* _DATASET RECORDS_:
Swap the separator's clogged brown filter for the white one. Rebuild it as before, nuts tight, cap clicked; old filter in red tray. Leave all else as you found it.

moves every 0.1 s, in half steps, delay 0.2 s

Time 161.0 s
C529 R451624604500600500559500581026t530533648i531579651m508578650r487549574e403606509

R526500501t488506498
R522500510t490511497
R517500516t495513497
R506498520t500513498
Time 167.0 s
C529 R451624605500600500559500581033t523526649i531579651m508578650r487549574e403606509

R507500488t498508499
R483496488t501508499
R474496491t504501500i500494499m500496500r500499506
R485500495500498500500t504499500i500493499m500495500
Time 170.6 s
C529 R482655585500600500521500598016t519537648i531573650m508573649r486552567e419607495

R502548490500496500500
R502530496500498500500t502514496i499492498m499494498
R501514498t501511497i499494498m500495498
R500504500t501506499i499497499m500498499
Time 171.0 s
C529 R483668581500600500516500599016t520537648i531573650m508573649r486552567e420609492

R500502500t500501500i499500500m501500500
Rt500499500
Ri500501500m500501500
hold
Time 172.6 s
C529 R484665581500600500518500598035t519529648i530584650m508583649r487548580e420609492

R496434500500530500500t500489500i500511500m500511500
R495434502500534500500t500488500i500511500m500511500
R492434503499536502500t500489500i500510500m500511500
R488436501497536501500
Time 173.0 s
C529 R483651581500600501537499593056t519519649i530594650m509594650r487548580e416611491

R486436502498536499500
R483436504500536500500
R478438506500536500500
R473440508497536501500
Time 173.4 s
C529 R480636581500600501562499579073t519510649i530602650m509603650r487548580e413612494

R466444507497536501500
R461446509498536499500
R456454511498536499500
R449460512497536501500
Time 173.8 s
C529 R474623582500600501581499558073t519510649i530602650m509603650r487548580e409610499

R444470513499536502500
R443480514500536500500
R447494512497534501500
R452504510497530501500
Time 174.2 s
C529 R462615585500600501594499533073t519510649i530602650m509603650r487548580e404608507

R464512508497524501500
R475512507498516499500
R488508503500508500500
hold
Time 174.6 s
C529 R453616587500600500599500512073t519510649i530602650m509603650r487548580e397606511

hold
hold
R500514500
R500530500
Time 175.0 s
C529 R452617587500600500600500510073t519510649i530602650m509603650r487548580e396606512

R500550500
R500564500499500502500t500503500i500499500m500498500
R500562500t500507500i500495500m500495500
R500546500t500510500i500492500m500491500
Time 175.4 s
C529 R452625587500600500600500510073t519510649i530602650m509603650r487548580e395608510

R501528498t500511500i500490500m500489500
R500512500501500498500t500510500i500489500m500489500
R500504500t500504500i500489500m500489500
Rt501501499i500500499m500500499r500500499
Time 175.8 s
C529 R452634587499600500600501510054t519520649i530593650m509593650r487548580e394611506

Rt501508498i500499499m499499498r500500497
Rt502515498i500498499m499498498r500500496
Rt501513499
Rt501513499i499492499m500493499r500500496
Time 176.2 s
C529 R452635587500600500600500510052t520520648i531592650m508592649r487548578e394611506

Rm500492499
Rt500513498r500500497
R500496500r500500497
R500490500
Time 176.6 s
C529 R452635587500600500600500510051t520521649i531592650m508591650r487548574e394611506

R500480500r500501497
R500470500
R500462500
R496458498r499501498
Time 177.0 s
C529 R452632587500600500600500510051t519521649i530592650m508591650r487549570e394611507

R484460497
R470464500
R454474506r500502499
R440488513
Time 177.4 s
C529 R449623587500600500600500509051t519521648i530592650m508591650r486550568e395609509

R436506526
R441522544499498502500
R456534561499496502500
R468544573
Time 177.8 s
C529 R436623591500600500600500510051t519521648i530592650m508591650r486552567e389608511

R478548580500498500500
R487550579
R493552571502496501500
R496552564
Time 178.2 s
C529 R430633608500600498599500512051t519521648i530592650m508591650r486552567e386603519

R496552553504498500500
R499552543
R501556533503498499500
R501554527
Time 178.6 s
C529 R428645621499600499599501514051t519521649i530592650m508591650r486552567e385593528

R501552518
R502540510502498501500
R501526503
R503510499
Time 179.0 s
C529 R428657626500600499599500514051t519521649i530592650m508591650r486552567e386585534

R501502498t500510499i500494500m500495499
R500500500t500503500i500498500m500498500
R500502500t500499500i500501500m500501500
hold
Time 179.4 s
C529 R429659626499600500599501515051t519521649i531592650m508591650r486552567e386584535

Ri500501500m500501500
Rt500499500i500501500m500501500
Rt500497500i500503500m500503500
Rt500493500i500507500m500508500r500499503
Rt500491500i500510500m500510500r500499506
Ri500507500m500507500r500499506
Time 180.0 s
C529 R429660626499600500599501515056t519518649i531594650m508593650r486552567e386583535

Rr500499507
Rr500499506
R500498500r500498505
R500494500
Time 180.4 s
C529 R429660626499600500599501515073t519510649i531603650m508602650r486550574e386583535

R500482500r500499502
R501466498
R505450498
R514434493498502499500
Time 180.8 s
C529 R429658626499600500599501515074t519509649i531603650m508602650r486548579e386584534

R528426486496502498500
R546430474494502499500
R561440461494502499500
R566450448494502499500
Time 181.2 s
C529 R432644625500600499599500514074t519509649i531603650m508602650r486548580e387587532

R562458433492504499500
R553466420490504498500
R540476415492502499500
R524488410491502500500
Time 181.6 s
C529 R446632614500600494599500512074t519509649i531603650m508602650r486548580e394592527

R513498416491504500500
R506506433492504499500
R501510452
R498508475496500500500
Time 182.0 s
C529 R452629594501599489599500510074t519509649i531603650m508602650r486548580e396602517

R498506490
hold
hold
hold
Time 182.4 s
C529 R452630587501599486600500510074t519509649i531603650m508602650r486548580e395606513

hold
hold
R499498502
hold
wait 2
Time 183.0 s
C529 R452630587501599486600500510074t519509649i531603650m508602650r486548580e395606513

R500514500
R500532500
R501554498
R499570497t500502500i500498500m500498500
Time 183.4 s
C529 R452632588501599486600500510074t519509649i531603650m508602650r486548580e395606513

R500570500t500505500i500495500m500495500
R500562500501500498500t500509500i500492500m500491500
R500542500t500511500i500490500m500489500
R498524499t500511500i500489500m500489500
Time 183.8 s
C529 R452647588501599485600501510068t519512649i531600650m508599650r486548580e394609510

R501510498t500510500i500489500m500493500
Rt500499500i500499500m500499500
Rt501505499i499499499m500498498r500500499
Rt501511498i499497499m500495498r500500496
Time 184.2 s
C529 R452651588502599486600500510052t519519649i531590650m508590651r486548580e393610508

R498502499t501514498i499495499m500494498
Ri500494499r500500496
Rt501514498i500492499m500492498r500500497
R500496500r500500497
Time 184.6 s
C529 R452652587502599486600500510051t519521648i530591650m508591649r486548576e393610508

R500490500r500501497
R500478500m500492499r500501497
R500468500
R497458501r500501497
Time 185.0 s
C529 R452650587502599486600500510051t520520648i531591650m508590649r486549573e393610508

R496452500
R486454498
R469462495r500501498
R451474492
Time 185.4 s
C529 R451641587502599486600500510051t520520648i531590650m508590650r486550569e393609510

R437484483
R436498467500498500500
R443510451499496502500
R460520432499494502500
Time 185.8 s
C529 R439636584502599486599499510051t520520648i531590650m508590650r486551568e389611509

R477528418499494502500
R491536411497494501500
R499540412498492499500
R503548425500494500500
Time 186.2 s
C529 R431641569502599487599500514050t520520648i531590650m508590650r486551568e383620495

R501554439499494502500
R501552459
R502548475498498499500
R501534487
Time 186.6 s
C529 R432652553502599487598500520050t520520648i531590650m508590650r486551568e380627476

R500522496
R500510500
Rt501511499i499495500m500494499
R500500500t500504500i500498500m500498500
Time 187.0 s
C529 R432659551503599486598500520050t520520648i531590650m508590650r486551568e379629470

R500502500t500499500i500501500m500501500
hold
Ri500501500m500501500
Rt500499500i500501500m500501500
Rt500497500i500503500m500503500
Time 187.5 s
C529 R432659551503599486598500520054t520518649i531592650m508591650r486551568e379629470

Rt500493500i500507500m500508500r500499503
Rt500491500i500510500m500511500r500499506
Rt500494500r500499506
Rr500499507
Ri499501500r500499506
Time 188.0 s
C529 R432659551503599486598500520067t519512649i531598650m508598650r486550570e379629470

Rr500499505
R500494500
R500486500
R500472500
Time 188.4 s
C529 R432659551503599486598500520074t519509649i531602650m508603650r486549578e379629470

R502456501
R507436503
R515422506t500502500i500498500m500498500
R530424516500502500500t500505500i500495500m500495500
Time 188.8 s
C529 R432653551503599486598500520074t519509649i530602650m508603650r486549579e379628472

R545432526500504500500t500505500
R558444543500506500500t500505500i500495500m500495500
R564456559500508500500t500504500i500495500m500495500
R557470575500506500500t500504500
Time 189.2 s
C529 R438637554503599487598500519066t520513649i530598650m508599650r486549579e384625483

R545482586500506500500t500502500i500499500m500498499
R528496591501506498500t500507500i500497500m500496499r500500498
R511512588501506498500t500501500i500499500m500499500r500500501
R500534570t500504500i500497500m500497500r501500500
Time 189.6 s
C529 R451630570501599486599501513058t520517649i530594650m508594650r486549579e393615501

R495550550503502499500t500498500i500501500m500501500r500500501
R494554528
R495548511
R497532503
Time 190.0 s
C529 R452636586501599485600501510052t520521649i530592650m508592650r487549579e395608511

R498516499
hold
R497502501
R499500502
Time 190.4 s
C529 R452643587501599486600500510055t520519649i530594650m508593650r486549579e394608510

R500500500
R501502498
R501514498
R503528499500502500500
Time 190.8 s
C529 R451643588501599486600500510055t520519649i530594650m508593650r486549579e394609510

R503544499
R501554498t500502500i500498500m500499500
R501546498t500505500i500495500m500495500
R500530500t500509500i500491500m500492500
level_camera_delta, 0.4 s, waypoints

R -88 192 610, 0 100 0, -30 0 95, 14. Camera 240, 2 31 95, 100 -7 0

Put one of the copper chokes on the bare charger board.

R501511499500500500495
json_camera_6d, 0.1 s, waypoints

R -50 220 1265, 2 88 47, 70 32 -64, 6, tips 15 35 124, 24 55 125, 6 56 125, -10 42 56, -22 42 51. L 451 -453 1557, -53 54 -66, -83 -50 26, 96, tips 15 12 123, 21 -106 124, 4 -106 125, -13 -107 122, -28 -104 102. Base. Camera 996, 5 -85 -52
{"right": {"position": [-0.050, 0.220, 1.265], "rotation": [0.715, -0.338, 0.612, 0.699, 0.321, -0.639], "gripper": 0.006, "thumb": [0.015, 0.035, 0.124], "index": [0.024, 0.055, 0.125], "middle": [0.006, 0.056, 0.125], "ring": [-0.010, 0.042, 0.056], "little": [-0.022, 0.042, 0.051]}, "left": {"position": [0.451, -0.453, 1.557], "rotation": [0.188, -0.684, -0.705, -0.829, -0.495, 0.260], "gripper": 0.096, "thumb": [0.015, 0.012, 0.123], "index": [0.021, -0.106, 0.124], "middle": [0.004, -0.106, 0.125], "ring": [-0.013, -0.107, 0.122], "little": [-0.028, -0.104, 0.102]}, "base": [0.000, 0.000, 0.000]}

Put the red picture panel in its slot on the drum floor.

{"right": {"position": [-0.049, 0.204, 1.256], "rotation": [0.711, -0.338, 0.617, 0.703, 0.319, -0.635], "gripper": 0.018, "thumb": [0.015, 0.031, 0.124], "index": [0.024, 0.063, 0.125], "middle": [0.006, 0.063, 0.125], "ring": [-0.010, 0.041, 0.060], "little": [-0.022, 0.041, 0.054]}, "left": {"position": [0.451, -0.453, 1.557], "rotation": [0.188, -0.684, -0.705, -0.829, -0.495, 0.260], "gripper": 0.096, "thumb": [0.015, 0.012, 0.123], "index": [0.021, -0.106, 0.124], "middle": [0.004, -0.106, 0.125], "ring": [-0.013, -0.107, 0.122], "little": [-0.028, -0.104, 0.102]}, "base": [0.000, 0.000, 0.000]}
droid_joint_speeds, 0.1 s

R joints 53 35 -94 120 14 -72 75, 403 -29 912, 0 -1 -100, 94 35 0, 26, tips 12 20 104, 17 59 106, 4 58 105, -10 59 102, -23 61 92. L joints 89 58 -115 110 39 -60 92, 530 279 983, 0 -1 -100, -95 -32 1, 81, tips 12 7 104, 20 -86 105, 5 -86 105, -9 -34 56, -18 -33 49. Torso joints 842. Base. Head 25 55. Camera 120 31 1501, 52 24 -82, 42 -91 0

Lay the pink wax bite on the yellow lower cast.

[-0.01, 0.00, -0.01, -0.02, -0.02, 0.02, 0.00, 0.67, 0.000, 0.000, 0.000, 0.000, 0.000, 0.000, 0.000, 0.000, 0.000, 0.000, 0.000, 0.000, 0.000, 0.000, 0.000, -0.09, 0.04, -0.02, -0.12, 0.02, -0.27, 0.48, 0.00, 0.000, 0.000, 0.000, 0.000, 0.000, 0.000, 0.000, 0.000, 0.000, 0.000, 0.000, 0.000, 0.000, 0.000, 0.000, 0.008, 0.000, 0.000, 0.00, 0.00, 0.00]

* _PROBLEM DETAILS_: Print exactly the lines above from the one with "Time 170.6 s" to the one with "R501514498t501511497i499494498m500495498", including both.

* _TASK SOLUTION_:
Time 170.6 s
C529 R482655585500600500521500598016t519537648i531573650m508573649r486552567e419607495

R502548490500496500500
R502530496500498500500t502514496i499492498m499494498
R501514498t501511497i499494498m500495498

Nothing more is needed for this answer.